This year Femina Hip, the largest civil society initiative using multimedia strategies to communicate with youth and influence positive behavior change is celebrating 20 years of working with and for youth in the country. As part of the celebration Amabilis Batamula, Femina Media Director shared their experiences with Success over the past 20 years with regards to Femina’s work and related initiatives.
Tell us about Femina and the importance of Fema magazine in connection to youth empowerment.
Soon as we started in 1999 Femina launched its magazine Health Information Project (HIP), as the first youth media product in Tanzania.
Femina Hip is a well-established, trusted and popular brand that drives a movement for healthy lifestyles, including, sustainable livelihoods and active citizenship. A magazine designed for community members especially youth to explore, discuss and implement different activities. It contains information about Sexual Reproductive Health, Economic Empowerment and Citizen Engagement. It also features issues of gender, entrepreneurship, relationships, youth participation and financial literacy. Through the magazine we have been able to educate and entertain young people and give them a voice to speak up and share experiences.
Kindly explain how Femina engages youth in the agenda for better results
Femina engages youth in all matters concerning Sexual and Reproductive Health & Rights. It includes information about safe sexual behavior, biological changes, contraceptives and accessibility of health care services relating to sexual reproductive health. Femina also opens dialogue about economic opportunities that can benefit youth from their respective locations. It provides youth with important economic tips. With economic engagement we encourage youth to participate in different activities in the community, challenging gender norms, respect diversity and differences, speak up for their rights, take individual and collective actions which benefit communities and participate in political processes.
Femina has TV and radio shows; how do they operate?
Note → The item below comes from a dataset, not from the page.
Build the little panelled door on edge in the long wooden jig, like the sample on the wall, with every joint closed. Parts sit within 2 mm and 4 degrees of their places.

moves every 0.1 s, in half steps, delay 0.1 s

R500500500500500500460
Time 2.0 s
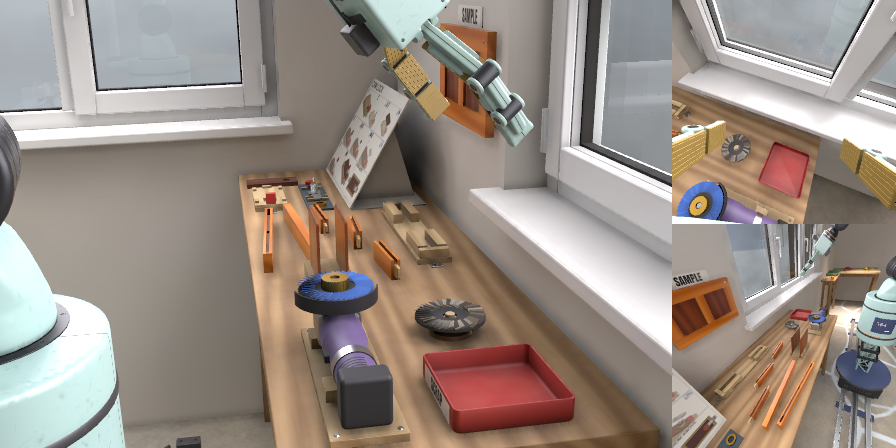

We use broadcast media (Tv and Radio) to share information about gender equality, youth participation, and influence youth engagement in income generating activities. Broadcast media also influences positive behavior by using the power of positive examples. There is also SMS technology where by use of SMS technology focuses on simplification of communication between targeted audience (mentors/clubbers) and Femina. Also, through social media we are able to reach significant number of youth.
What can you point out as success of Femina for the past 20 years in connection to Fema Clubs?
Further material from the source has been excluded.